Hong Kong will get its third runway by hook or by crook
The 30-day consultation period for the environmental impact assessment for the third airport runway is over and all that is needed now is for the Environmental Protection Department to apply its rubber stamp.
The assessment report will next be scrutinised by Anissa Wong Sean-yee in her capacity as director of environmental protection. She also wears another hat - permanent secretary of the Environment Bureau, where her role is to advance government policy.
There is clearly a conflict of interest here. It is hard to imagine that her career will be advanced by knocking back environmental impact assessments of favoured government projects. The last report to be rejected was in 2000 when the director of environmental protection, Robert Law, reviewed the Kowloon-Canton Railway's Lok Ma Chau spur line.
In those days, the director of environmental protection was a qualified environmental scientist and the role of permanent secretary of the Environmental Bureau was held by a career bureaucrat.
When Law retired, the government swiftly put a stop to independent thought being applied to environmental impact assessments and the permanent secretary and director roles were combined. This ploy of downgrading expertise within government departments has occurred elsewhere, notably with respect to the government's archives and records.
Given the current political climate, it is not hard to believe that it is no accident that the government's records are shambolic and unlikely to be of much use to anyone hoping to construct a historical account of the early days of one country, two systems.

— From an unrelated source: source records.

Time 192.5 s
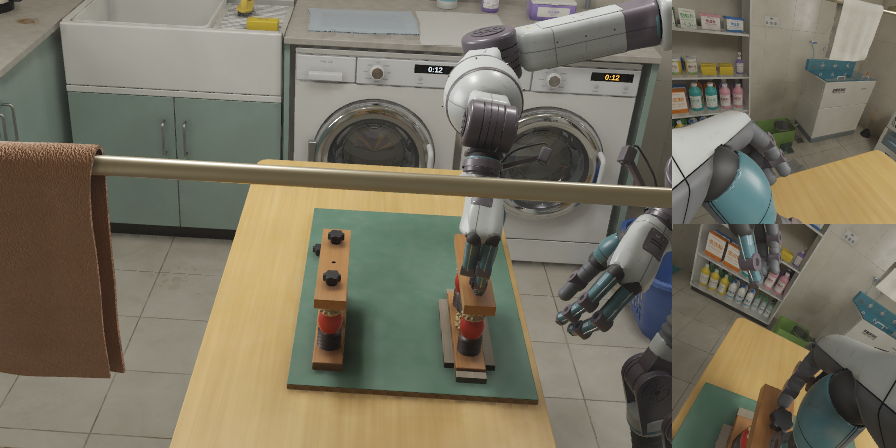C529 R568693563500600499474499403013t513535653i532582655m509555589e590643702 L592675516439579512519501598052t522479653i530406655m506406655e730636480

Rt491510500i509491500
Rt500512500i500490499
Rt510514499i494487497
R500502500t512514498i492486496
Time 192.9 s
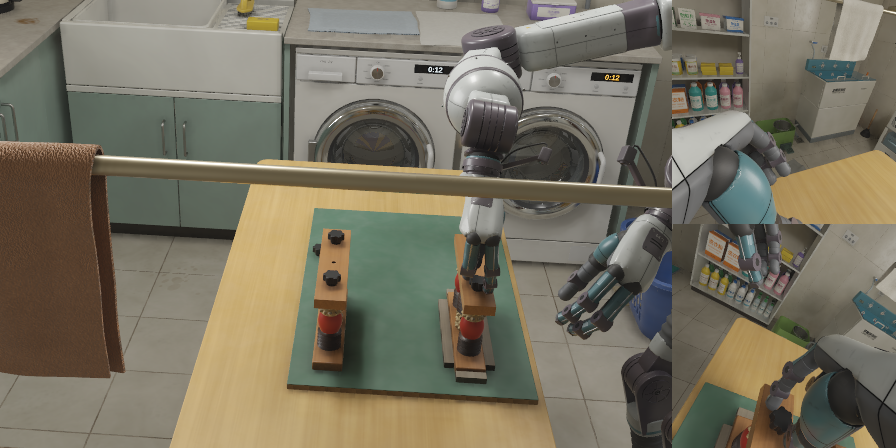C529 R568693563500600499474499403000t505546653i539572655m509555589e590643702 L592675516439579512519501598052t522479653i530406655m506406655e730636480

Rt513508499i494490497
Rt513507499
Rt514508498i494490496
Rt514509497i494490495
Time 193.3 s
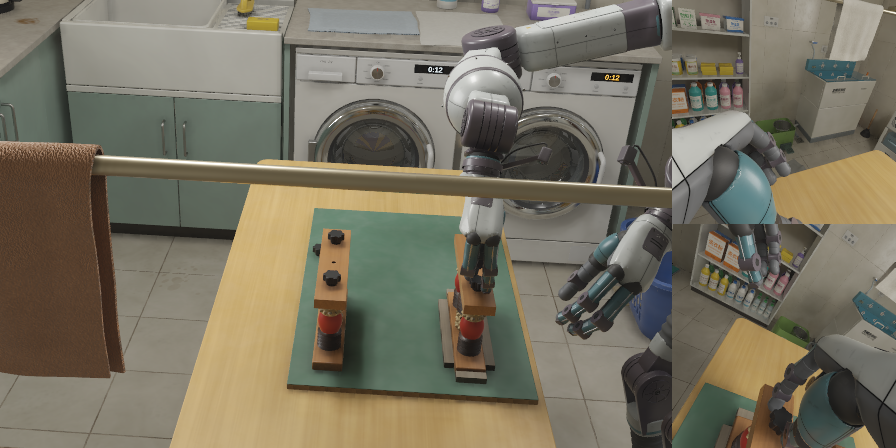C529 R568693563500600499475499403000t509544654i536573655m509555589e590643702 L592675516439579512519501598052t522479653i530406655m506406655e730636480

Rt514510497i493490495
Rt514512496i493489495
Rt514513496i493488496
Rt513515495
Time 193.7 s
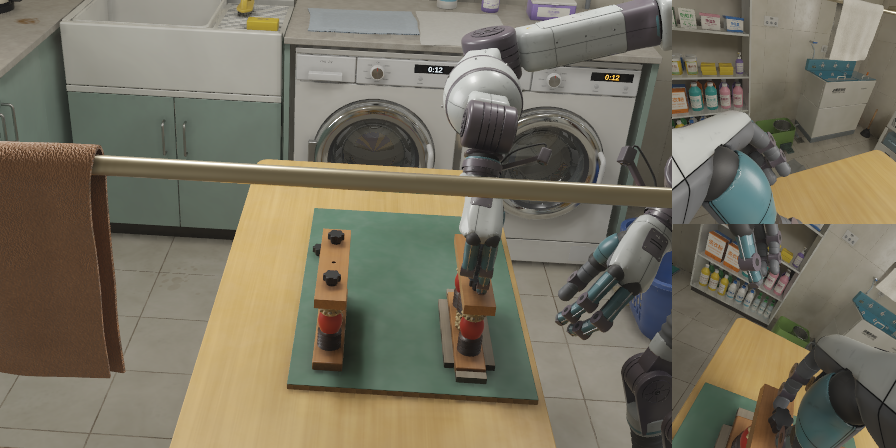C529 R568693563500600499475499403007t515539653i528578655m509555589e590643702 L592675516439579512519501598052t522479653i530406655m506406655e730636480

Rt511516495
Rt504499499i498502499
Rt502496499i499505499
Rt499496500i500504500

It is therefore hardly surprising that since the Hong Kong-Macau bridge assessment, public confidence and trust in the assessment process has declined.
It is interesting to see that the runway assessment report concludes the section on air quality with the observation: "In view of the above assessment findings, it can be concluded that operation of the project will not result in adverse residual air quality impacts."

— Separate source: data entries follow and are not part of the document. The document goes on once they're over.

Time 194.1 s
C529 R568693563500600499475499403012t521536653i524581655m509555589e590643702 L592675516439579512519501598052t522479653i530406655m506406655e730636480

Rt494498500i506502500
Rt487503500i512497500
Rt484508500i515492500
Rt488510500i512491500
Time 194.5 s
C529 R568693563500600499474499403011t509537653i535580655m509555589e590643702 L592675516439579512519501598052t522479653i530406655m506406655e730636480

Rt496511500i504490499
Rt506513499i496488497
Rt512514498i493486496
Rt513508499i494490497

This conclusion is strikingly different from a report produced a few years ago by the Airport Authority's own consultant, Ove Arup, which admitted that the runway would struggle to meet Hong Kong's latest air quality standards, which are a legal requirement.
The consultants' report says "emissions from aircraft can only meet the standard by reducing the capacity of the new runway by some 60 per cent".
Tung Chung suffers from some of the worst air pollution in Hong Kong, and the situation is hardly going to improve once trucks and buses start rumbling across the bridge to Macau.
The air quality standards for these projects are supposed to be legally binding. So the authors of these reports have to fudge their findings by trickery with "modelling".
Hong Kong will have its third runway by hook or by crook.
Annells court affair
Readers have been asking what is happening to the Deborah Annells case since it appears to have gone quiet. Annells is the founder and former chief executive of AzureTax, which specialised in arranging the tax affairs of expatriates. She is remanded in jail and faces 55 counts of theft and fraud involving more than HK$36 million. She has also been charged doing an act tending and intended to pervert the course of public justice. This relates to using a false document to obtain a variation of bail at a court hearing on April 11. Annells has applied for legal aid and her assets are being assessed to see if she is eligible. She is due to appear in court next month.